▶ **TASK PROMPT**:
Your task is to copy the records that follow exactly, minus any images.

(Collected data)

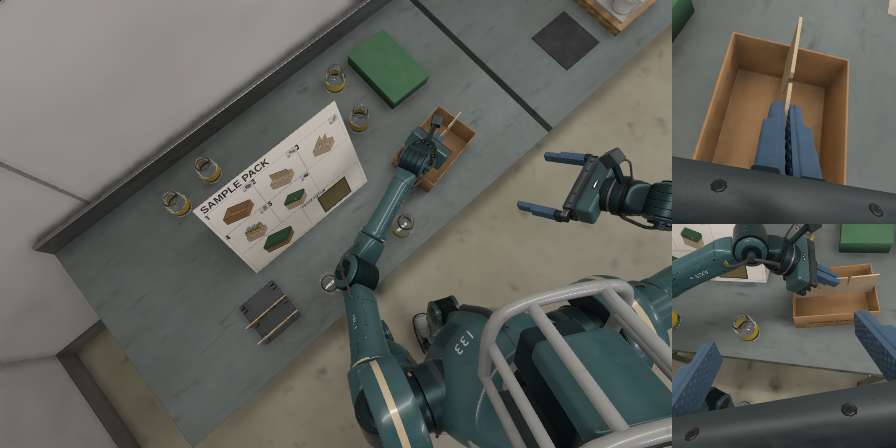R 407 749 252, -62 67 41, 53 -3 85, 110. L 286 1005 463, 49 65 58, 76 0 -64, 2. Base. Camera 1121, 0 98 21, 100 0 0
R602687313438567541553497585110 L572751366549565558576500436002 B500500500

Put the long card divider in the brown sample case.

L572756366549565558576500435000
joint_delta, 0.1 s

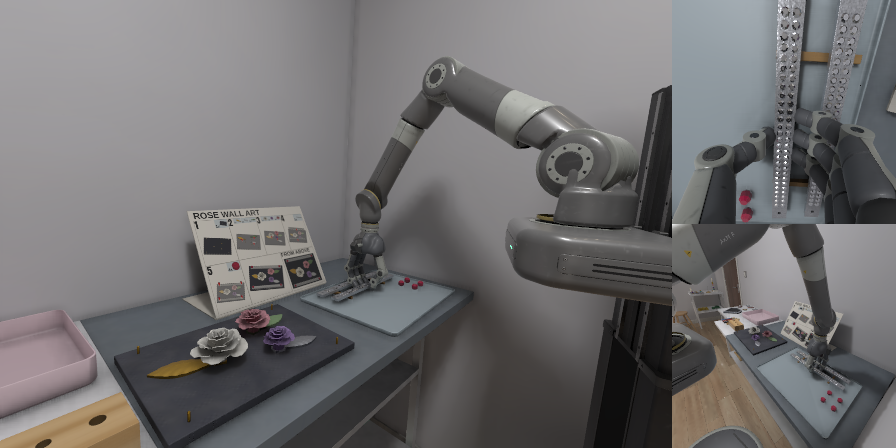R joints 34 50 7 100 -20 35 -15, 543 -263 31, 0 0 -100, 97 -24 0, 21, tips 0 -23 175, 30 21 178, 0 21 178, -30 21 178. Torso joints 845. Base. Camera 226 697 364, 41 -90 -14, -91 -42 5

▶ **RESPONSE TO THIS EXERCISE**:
R 407 749 252, -62 67 41, 53 -3 85, 110. L 286 1005 463, 49 65 58, 76 0 -64, 2. Base. Camera 1121, 0 98 21, 100 0 0
R602687313438567541553497585110 L572751366549565558576500436002 B500500500

Put the long card divider in the brown sample case.

L572756366549565558576500435000
joint_delta, 0.1 s

R joints 34 50 7 100 -20 35 -15, 543 -263 31, 0 0 -100, 97 -24 0, 21, tips 0 -23 175, 30 21 178, 0 21 178, -30 21 178. Torso joints 845. Base. Camera 226 697 364, 41 -90 -14, -91 -42 5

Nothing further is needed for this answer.